Traveling without moving and endless coffee

“I swear if this car rocks anymore I’m gonna just forget sleeping at all.”

I said into the air, exasperated.

I’d taken the Autotrain from Lorton, Virginia to Orlando, Florida over the holidays. I had access to a condo just outside the House of the Mouse. I had no intention of actually going there, but I’d never taken this train before. Being a ferroequinologist, I could no longer make the excuse.

Somewhere in the back of the train, two hundred cars were safely enclosed in their carriers. Cold and dark, gently swaying on the tracks. This was the longest passenger train in the world, but I couldn’t figure out if the people, or the cars, had more space.

I was at the exact opposite end of the train; the cars behind the locomotives, perpendicular to the direction of travel. I was desperate to get some sleep. Every time the train crossed switch tracks, the car would rock from side to side. From this angle, and my position, it felt as if I was jumping in place. Which was all the more disconcerting since I was laying down.

Georgia was particularly bad. Still an hour to go before we crossed the line into the Sunshine State.


“That’s it.”

I pulled my headphones off and sat up in my bunk. It was pitch black outside; no stars, no moon. Nothing. We could be traveling in the limitless black of space for all I knew. But it would probably rock less.

Swinging my legs over, my feet instantly found my sneakers and I slipped them on. I took a deep breath and hauled myself up.

My back screamed in protest, almost throwing me back into my bunk. A sore back was precisely what I was trying to avoid.

I opened the door swiftly, wanting to get over the shock of the hallway light as fast as possible. I’ve always been a ‘rip the band-aid off’ kind of guy. The white light slowly resolved into the car. The long hallway stretched down to the opposite sleeper. Doors and windows of the smaller “roomettes” running down the hall opposite each other. It was very uniform and mechanical, but that was somehow relaxing given the chaos of the rocking car.

Halfway down I took the very narrow staircase up to the next level of the car. I could barely squeeze my shoulders through the tight space. It almost felt like a coffin standing on end. Everything on this train felt small. Except me it seemed.

When I arrived on the top level, the coffee and tea station greeted me. “I love endless coffee.” I smiled to myself. But I was going for bigger prey. The cafe car.

For what seemed like a mile of cars I walked. Pushed right up against the right side of the car, my neck strained to bend and yet stay upright as I made my way down the endless hallways. Every six feet a new door and window combination would pop up on my left. Some of the solid doors were open, others just had their curtains drawn. This level was all just rooms with no beds. Like the setting in any movie about the golden age of rail.

The endless sameness of car after car like this seemed to give me speed to move as fast as I could. Also being two in the morning meant that no one was going to be in my way.

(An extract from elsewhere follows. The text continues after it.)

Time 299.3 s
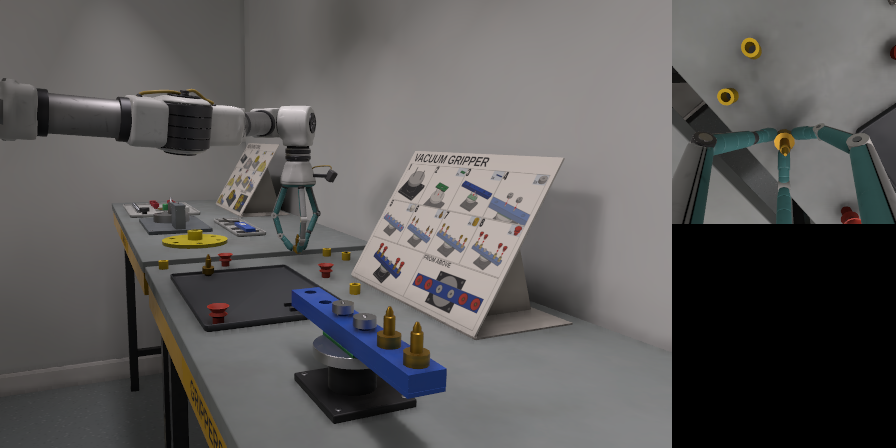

Finally I’d reached my destination. I knew this not because I had walked into the car, but I was met by several people coming the other way. Reeking of alcohol, but politely mannered, they walked past me, slurring out a few “hechlows” and smiling. The bar had just closed and they were, hopefully, making their ways back to their bunks to sleep it off.

Walking into the car finally, I was relieved to find I was the only one there. The glass ceiling arched overhead. A cloud-filled sky, and without a moon it was as dark as a cave.

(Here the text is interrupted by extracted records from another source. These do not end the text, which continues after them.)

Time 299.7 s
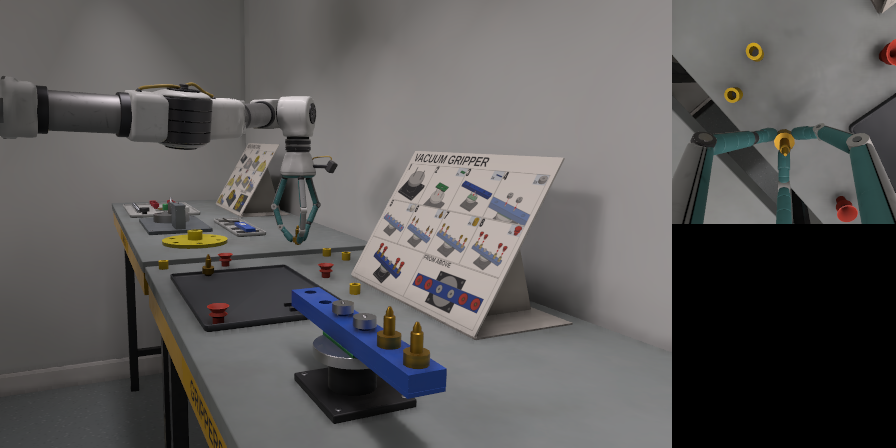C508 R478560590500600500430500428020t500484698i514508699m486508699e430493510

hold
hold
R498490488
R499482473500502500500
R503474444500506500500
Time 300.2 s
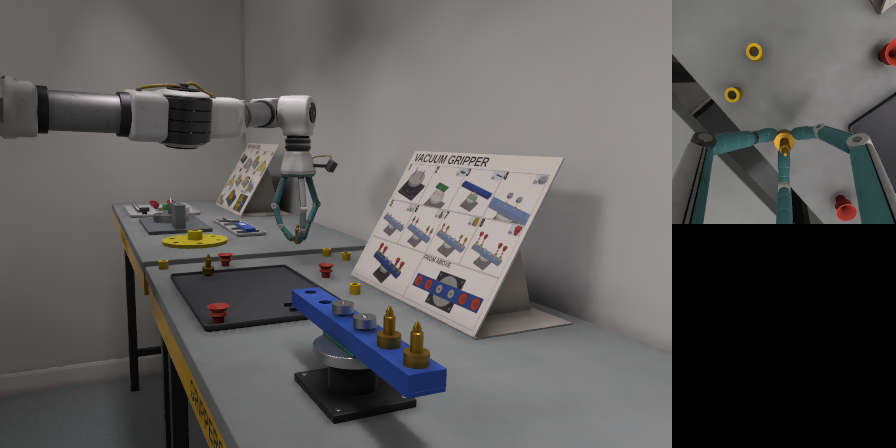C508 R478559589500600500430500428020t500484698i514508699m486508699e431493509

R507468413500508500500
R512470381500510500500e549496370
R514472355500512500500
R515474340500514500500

Looking to my left out of the windows I spied a solitary pair of headlights heading south along I-95. The alignment ran parallel to the tracks. What a hard drive that must be; 95 was only one lane in each direction here, and even a slight miscalculation can send you into a guardrail, like Michael J. Fox in Doc Hollywood .

I sauntered over to the endless coffee machine. Took my time pouring my brew, perused the selection of snacks, and finally took a seat in the back corner of the car. In the dimmest spot possible.

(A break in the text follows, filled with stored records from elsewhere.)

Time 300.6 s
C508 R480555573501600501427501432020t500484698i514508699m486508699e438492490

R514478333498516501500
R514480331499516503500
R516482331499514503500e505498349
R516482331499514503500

The Dining Car, outfitted in its frugal, yet functional adornments. Here set for dinner. Image: Trains Magazine, July 16, 2019

Sitting there, feeling the car rock, in a comforting angle this time, my warm cup in my hand, I slowly sipped. I tasted the exquisite brew filling my mouth. Who was I kidding, it was Amtrak coffee. It’s nothing to write home about, but it gets the job done. It was also endless and free.

Gazing out of the window again, I spied another pair of lonesome headlights. I have a friend who drives this route, and for the life of me I can’t understand why she doesn’t take the train. It’s so much more civilized.

I liked this. This whole experience. The cramped quarters, the rocking cars, the glass ceiling, the amazing staff, the feeling of traveling without moving through the black.

I raised my cup to the lonesome headlights. She has her reasons I guess. But I like sitting here with my coffee. I bet she’d like it too.